Serialisation

Lesson 1: Serializing Objects

What is it?

Implemented by System.Runtime.Serialization namespace.

Process of serializing / de-serializing objects so they can be stored or transferred and then re-created.

Serializing = process of converting object into linear byte sequence.

De-serializing = process of converting sequence of bytes into object.

Windows relies on serialization for many tasks, e.g. Web services, remoting, copying items to clipboard, etc.

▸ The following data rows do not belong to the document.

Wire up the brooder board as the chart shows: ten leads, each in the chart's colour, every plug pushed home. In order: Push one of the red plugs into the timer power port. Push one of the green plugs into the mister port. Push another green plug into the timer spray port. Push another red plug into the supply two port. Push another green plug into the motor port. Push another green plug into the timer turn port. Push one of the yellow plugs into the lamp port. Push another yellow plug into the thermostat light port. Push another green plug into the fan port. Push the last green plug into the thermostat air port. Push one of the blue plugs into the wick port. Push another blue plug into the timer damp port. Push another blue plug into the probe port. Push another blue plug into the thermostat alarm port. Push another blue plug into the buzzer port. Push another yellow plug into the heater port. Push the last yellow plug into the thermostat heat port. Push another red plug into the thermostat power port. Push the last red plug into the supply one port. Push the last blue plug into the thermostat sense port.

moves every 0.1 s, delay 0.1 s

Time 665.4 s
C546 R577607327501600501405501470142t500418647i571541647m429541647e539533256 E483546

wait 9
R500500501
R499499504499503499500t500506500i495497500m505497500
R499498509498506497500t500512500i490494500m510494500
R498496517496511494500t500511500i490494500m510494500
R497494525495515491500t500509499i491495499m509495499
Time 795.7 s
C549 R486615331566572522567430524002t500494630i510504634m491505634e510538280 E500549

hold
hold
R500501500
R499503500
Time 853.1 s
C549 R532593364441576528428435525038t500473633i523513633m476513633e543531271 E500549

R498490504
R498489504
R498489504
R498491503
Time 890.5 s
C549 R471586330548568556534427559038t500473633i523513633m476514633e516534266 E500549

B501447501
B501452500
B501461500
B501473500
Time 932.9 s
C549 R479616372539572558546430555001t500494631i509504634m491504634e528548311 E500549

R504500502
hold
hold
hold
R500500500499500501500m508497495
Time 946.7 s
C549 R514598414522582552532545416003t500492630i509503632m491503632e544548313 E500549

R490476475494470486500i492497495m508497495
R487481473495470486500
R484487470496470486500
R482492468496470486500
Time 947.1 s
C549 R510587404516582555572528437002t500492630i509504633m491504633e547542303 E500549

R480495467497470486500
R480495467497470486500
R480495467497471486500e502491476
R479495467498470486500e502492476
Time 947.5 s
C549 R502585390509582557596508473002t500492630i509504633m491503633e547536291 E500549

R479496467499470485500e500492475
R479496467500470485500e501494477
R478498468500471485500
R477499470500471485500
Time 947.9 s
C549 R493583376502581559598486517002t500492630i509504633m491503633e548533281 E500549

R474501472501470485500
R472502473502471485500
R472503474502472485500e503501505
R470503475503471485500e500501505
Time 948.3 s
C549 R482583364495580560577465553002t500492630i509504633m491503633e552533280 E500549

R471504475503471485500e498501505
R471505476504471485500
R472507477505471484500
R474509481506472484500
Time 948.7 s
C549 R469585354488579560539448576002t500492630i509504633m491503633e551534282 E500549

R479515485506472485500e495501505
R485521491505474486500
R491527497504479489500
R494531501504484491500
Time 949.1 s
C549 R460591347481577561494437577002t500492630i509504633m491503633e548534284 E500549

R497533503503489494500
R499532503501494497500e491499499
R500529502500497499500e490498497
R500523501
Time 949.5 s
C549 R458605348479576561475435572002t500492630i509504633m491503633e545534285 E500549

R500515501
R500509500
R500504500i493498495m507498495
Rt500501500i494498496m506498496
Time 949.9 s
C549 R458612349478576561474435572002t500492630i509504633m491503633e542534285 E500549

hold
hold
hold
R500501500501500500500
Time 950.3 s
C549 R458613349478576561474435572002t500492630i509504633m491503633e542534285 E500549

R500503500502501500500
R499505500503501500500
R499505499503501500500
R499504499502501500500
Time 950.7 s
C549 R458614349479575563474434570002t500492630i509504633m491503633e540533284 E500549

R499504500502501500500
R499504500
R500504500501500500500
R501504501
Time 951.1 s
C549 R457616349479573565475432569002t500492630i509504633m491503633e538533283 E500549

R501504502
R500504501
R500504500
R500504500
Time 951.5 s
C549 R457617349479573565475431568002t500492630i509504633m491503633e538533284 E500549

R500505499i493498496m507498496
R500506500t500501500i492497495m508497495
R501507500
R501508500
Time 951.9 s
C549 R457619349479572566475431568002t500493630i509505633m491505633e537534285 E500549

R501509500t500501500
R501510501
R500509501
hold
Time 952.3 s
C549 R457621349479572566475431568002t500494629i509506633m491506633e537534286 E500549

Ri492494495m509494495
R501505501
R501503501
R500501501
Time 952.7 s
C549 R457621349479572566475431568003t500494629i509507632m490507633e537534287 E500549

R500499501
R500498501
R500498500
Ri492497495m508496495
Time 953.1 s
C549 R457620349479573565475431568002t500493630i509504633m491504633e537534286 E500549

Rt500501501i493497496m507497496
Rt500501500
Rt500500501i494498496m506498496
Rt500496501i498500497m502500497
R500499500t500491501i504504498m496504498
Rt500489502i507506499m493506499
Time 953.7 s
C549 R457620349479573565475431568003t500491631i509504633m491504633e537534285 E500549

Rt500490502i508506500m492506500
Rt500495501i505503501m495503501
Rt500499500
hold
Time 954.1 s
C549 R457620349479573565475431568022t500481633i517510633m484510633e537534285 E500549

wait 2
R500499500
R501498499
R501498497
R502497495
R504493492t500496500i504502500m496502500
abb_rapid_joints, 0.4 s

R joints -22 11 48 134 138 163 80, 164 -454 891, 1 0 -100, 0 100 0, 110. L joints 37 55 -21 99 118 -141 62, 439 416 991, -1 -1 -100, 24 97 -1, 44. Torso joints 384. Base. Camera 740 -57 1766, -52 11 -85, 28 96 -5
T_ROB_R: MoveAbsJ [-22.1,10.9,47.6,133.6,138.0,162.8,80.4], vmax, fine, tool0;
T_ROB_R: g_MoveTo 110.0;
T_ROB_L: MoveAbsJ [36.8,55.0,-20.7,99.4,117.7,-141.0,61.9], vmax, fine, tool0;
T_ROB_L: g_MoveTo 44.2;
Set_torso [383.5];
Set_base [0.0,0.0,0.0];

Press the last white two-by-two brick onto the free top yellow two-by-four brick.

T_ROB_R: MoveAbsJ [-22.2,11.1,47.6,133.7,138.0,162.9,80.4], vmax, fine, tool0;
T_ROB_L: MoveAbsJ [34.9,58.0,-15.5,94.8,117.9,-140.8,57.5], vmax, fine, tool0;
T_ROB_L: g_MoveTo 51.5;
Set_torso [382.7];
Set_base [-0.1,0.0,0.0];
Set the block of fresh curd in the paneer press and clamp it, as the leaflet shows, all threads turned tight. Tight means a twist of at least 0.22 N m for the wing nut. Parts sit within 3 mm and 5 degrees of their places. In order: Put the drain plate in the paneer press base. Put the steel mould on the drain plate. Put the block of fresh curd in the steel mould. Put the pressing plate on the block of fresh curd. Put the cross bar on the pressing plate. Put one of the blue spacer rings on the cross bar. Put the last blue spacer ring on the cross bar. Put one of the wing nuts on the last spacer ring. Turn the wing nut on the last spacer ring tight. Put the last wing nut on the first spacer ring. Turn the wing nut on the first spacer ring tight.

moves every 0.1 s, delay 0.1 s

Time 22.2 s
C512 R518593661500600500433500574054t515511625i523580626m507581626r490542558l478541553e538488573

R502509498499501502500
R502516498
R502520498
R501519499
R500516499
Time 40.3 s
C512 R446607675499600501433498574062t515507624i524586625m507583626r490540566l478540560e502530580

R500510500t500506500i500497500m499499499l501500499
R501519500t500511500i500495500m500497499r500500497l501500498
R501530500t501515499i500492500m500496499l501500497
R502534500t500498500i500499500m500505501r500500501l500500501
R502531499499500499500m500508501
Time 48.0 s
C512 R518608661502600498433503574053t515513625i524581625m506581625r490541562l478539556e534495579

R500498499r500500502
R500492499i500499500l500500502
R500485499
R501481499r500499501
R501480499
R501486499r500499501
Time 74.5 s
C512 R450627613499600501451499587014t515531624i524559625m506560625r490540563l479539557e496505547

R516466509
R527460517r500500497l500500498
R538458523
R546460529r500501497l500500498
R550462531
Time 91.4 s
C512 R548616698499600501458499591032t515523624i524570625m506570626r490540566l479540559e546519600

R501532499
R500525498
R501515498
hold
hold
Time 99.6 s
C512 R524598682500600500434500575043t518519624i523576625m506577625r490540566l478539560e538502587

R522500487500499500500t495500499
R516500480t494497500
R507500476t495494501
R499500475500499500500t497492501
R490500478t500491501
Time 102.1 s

If simple text data then use standard file handling mechanisms. Comes into its own when dealing with complex object, e.g. Current date / time.

How to serialize

  • Create stream object to hold serialized output
FileStream fs = new FileStream("Serialization.Data", FileMode.Create);
  • Create BinaryFormatter object

BinaryFormatter bf = new BinaryFormatter();

  • Call BinaryFormatter.Serialize() to serialize object and output result to stream
bf.Serialize(fs, System.DateTime.Now);

How to De-serialize

  • Create a stream object to read the serialized output
FileStream fs = new FileStream("Serialization.Data", FileMode.Open);
  • Create a BinaryFormatter object
BinaryFormatter bf = new BinaryFormatter();
  • Create a new object to store the de-serialized data
DateTime previousTime = new DateTime();
  • Call BindaryFormatter.Deserialize() to de-serialize data and cast to correct type
previousTime = (DateTime) bf.Deserialize(fs);

The runtime proceeds through de-serialization process sequentially. Can be complicated in object being de-serialized refers to another object. If an object reference is encountered the Formatter queries the ObjectManager to determine if referenced object has already been de-serialized. If it has (a backward reference) then the Formatter completes the reference. If it has not (a forward reference) then the Formatter registers a fixup with the ObjectManager which will complete the reference when the referenced object is de-serialized.

Creating classes that can be serialized

Serialize / de-serialize support added to custom class via Serializable attribute. Should always add even if when developing class serialization support not immediately required. If default serialization handling is OK then no further code is required - the runtime will serialize all members (including private). Can control serialization process to improve efficiency, meet custom requirements, etc.

Serialization can allow other code to see / modify object instance data that would normally be inaccessible. Code performing serialization therefore needs a SecurityPermission attribute with the SerializationFormatter flag specified. By default this permission is not given to internet / intranet downloaded code, only code on the local computer is granted the permission.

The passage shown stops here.